2. Be Careful. Be careful when discussing family drama or bad-mouthing your spouse’s Ex around your stepchild. Children can be very protective of their parents (especially their mother) and bad-mouthing their mother is one of the quickest ways to lose your stepchild’s trust.

3. Be Understanding. After all, children don’t ask to be born and they certainly can’t pick their parents. But, they can sense the emotion of “blame” and “guilt.” Place the blame on the appropriate parties, not the child; it’s not their burden to bear.

4. Be Responsible. Let’s face it… You knew he had a child and an Ex when you married him. In other words, “you knew what you were getting yourself into.” Instead of blaming your husband for all the drama, take responsibility for your actions. Think about what can you do to help the situation, not add fuel to the fire.

5. Be Yourself. That’s worth repeating… Be yourself! Your stepchild will not respect you if you don’t respect yourself. Don’t change your standards or expectations just because “We don’t do that at my mommy’s house.” You and your husband should create your own traditions, expectations, and rules for your household and, when they are challenged by your stepchild or the Ex, do not compromise.

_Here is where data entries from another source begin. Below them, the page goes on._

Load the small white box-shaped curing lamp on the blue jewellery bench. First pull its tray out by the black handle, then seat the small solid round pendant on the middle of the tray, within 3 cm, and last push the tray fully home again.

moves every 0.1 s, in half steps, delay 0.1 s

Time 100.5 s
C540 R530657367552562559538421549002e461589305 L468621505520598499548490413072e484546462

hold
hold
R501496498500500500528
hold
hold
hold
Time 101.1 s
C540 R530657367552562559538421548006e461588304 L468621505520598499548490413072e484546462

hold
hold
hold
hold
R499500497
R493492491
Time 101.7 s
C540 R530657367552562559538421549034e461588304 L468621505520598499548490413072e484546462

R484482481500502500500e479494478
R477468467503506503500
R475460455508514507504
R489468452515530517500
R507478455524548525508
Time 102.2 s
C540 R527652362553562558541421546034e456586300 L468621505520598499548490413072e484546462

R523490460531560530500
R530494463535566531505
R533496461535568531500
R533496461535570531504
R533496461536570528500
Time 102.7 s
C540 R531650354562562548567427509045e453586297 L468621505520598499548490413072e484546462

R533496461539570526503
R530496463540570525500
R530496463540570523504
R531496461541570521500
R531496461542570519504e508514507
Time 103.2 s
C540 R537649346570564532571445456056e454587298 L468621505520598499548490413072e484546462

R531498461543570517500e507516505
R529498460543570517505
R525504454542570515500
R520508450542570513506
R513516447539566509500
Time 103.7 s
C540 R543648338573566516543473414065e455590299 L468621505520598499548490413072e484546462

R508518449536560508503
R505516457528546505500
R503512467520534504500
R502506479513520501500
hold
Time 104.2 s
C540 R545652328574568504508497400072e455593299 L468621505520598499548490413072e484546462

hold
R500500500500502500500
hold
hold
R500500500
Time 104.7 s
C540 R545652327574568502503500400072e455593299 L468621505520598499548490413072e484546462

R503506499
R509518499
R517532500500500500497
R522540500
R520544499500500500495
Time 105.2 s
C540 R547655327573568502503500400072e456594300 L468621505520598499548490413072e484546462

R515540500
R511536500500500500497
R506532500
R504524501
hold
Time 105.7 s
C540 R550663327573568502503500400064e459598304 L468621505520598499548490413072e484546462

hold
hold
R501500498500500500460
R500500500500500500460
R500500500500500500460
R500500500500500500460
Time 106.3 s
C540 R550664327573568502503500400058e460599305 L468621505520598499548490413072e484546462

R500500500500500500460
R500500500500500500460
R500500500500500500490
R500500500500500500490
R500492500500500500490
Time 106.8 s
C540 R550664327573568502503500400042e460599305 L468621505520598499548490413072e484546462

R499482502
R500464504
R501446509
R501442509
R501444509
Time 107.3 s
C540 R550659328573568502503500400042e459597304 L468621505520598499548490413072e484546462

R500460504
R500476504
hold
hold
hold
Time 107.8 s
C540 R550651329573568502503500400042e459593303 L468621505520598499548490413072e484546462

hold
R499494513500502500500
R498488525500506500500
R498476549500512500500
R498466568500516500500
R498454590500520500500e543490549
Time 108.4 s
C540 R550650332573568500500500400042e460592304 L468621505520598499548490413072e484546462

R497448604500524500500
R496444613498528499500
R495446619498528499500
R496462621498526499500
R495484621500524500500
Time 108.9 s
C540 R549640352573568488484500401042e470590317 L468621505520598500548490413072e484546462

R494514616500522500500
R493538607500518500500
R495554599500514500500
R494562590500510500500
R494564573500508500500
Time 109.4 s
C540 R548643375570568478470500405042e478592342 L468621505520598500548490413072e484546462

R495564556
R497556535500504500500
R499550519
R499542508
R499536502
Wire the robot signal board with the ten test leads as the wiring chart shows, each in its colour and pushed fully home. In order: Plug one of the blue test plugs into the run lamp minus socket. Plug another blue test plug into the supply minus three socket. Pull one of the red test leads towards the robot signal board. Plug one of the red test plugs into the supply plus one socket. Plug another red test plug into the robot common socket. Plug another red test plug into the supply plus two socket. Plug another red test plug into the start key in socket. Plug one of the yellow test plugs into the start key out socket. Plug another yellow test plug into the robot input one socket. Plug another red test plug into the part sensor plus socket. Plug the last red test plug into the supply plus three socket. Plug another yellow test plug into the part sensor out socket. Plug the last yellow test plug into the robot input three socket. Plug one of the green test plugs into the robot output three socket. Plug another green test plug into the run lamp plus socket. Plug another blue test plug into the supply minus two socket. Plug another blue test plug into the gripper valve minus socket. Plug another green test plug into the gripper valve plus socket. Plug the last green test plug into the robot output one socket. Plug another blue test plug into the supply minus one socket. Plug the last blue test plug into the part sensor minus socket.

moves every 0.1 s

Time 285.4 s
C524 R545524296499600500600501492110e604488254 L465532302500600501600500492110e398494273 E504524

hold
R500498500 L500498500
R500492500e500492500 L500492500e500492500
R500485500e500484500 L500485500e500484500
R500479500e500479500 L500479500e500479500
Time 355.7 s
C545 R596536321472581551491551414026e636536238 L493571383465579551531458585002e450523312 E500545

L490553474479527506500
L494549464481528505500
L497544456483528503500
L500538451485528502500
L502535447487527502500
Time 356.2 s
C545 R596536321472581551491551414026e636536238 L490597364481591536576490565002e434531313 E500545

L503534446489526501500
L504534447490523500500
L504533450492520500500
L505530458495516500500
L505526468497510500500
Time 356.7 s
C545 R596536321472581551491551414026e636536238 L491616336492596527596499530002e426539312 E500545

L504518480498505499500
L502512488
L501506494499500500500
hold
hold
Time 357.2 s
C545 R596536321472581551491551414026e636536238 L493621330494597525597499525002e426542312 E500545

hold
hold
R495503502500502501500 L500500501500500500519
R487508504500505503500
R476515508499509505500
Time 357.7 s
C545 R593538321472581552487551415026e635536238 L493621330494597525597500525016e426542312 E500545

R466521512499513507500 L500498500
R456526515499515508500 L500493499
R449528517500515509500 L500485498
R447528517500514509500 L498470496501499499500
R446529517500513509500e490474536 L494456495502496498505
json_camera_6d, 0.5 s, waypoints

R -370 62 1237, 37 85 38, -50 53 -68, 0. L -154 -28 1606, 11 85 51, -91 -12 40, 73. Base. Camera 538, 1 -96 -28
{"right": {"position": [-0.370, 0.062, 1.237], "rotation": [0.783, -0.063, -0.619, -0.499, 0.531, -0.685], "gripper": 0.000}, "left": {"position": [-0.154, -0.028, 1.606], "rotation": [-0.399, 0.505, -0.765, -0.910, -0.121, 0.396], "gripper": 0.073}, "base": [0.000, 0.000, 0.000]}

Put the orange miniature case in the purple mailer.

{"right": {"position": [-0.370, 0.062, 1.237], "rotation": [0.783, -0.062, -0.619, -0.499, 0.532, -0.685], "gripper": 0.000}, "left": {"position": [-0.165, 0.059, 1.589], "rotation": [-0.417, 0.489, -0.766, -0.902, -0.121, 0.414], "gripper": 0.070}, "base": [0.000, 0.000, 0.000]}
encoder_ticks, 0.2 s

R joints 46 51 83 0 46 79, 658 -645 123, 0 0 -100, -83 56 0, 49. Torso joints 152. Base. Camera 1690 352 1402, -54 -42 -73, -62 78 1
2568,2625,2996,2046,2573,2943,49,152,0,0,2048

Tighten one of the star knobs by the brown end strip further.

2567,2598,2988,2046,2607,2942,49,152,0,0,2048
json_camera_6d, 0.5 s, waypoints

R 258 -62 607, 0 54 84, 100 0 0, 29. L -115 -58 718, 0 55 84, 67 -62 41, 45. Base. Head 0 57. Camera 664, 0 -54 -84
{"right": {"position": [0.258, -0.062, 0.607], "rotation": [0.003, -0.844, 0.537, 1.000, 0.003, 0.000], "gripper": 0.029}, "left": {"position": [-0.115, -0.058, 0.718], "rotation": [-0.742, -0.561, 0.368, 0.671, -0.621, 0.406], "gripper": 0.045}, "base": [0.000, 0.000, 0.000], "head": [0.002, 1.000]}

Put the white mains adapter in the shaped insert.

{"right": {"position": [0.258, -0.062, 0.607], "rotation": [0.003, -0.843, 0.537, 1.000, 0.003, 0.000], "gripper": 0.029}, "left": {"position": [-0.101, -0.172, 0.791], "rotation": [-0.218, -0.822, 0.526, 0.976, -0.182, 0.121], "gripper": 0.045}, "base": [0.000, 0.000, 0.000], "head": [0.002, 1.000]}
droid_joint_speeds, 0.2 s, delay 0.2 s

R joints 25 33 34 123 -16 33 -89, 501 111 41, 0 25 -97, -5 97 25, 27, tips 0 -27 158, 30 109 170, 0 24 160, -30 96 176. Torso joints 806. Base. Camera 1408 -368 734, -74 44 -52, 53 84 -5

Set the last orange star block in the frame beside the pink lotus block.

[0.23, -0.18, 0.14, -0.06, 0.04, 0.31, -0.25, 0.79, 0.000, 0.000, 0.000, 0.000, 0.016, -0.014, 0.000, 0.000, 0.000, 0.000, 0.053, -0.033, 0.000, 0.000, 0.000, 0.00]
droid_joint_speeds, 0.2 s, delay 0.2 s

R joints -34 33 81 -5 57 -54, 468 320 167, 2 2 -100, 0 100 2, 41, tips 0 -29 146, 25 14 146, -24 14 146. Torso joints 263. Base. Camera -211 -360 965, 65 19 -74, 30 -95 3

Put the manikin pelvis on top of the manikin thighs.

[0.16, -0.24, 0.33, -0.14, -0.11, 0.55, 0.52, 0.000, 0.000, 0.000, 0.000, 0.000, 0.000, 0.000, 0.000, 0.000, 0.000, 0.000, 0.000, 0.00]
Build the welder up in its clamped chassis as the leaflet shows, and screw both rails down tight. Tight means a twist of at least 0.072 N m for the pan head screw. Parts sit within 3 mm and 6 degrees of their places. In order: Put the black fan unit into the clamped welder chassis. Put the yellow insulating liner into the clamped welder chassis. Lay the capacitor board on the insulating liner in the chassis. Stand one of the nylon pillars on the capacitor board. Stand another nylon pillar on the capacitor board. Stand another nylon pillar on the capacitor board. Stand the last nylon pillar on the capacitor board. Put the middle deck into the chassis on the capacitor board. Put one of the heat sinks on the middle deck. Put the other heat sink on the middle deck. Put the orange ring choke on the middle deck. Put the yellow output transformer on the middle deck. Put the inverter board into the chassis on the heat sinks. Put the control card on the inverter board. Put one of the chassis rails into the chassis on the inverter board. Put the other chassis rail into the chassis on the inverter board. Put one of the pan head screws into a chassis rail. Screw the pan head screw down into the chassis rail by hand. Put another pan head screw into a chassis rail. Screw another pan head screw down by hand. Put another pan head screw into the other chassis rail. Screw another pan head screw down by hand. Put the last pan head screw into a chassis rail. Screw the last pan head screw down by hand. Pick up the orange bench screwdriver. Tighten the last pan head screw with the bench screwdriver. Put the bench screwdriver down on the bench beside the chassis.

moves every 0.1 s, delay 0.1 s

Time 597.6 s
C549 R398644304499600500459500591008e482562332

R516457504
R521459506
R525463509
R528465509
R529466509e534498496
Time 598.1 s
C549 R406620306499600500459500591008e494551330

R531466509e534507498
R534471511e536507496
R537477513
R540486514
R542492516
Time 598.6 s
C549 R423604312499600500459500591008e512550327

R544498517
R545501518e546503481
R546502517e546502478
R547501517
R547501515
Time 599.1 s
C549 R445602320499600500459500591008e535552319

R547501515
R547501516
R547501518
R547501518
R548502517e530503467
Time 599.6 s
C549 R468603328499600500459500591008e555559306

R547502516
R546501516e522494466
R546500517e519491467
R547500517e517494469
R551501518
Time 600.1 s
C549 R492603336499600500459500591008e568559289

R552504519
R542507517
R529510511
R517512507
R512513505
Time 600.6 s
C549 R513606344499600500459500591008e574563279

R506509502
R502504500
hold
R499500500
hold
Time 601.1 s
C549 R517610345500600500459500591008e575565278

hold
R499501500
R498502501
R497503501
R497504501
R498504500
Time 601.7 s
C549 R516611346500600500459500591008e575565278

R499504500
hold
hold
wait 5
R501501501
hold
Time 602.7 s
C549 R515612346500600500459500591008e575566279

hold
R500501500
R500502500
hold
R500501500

My husband and I just celebrated our 5 year anniversary. Now, my stepdaughter and I have a very good, healthy relationship. I feel very blessed to have her as a part of my life. The drama between my husband and his Ex has calmed down significantly and I’ve even developed a relationship with my husband’s Ex! I still get overwhelmed at times with this whole parenting thing, but now I no longer allow my external challenges to change who I am as a person.